Thursday, August 25, 2005

Don't close the military bases

In OpinionJournal today Peggy Noonan comes out strongly against the recommended base closings that are making news. Her thesis: Think dark. Specifically of a grim scenario sometime in the future where the United States is attacked in a devastating way - Noonan imagines simultaneous WMD/dirty bomb strikes in half a dozen cities, crippling cyber attacks and assassinations - where the presence of the military in many different places may make the difference between chaos and survival.

We don't need these bases for sentimental reasons. We don't need them because local congressmen want the jobs and money they provide. We don't need them because we must never change the structure and operations of our defense system. We need them because someday they may very well help us survive as a nation. Seems worth the price, doesn't it?

This of course is pure guessing on my part. I can't prove it with data. My gut says that when things turn dark, we will need all the help we can get.

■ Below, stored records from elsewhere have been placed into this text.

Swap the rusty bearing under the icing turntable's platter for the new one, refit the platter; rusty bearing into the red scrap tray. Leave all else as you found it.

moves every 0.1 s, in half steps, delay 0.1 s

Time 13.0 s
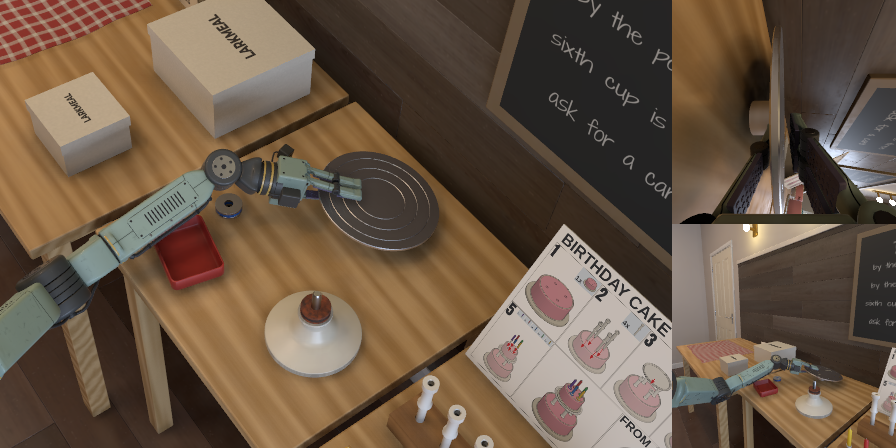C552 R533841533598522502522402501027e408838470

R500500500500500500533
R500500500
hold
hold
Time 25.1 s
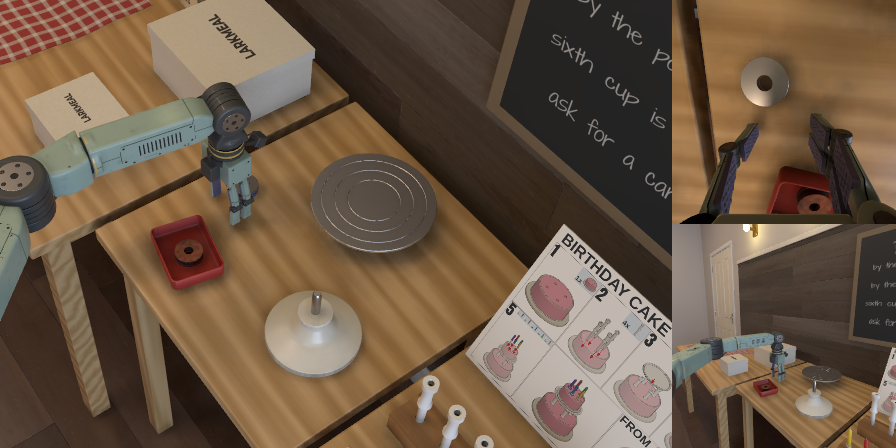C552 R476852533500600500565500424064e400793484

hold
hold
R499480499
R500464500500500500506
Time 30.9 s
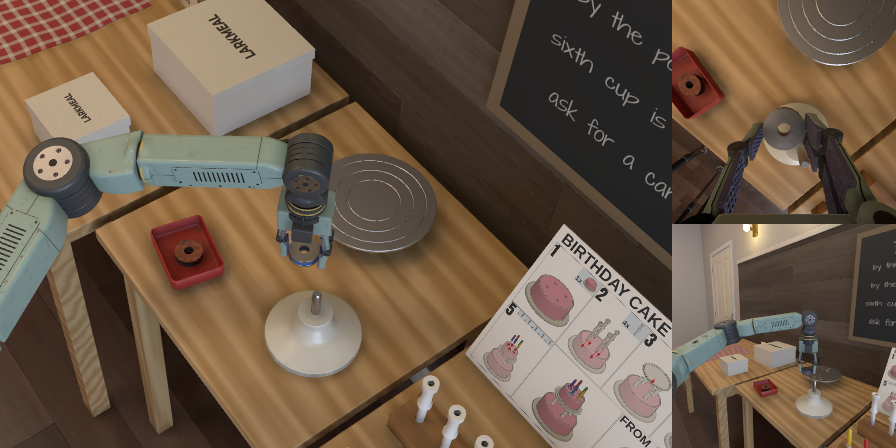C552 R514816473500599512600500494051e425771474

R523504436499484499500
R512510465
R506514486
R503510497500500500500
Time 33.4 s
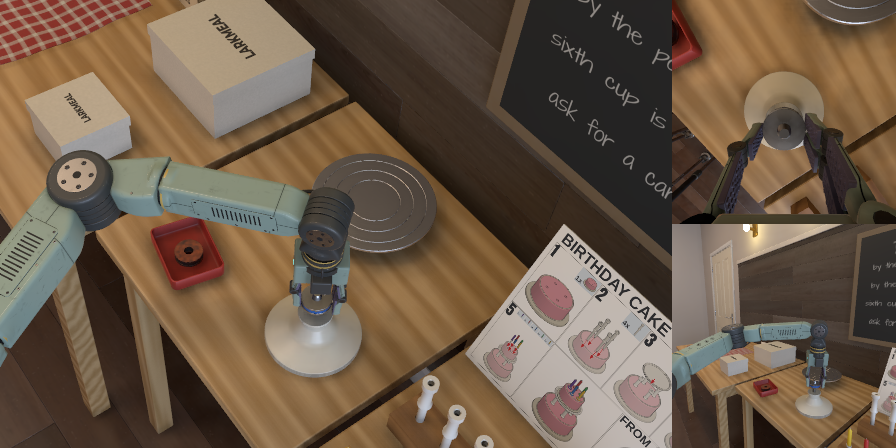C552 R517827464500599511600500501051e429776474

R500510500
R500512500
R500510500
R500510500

Another reason to have bases well distributed is that it anchors the military in a symbiotic way to the country. A major military base serves as an economic and political anchor for a given area; it's much easier for people to understand what the military does in peacetime and wartime if, well, the military is part of their everyday lives. In that way the intangible benefits of many bases in many states is better for the body politic than to have fewer perhaps more efficient 'super' bases.